NASIONALXPOS.CO.ID, KABUPATEN TANGERANG – Sejarah Alat Musik Bedug di Indonesia diperkirakan sudah dimulai sejak ratusan tahun yang lalu, bedug yang merupakan alat musik perkusi ini dikalangan mayoritas masyarakat digunakan dalam fungsi ganda seperti alat musik, alat penanda waktu, maupun sebagai alat komunikasi tradisional.
Seringkali aktivitas memukul Bedug atau menabuh bedug memiliki konotasi yang yang bersifat religius, hal ini berkaitan dengan penggunaan Bedug untuk Memberitahukan waktunya Sholat Atau Sembahyang bagi umat agama Islam di beberapa wilayah Indonesia.
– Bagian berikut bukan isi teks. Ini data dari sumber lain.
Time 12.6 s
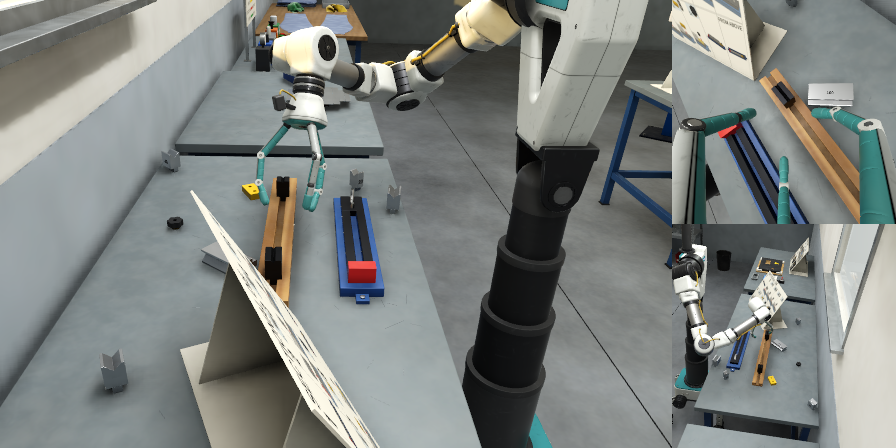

Dalam rangka melestarikan budaya serta mempererat tali silaturahmi antar warga tapos pada momentum lebaran di hari raya idul Fitri 1447 H/2026.

Acara di gelar di lapangan kampung Tapos RT 05 RW 02 Desa Tapos, Kecamatan Tigaraksa, Kabupaten Tangerang, provinsi Banten, Sabtu, 28/3/2026.
Adapun maksud, dan tujuan diselenggarakannya festival tabuh bedug tersebut, guna mempertahankan tradisi bedug di masjid dan di mushola yang berada di Desa Tapos agar jangan tidak punah, disamping menumbuhkan regenerasi dikalangan para pemuda dalam mencintai tradisi memukul atau menabuh Bedug yang sudah turun menurun dilaksanakan Warga Desa tapos maupun masyarakat kabupaten Tangerang pada umumnya.
Saat pembukaan Haerudin selaku Kepala Desa Tapos (Kades) dalam sambutannya menyampaikan, Sejarah bedug diberbagai daerah dan sesuai budaya tradisinya khususnya Umat Islam.Menabuh Bedug tersebut Umumnya dilakukan di mushola dan mesjid dan itu bertanda waktu umat Islam untuk melakukan sholat atau Sembahyang,” Pungkasnya.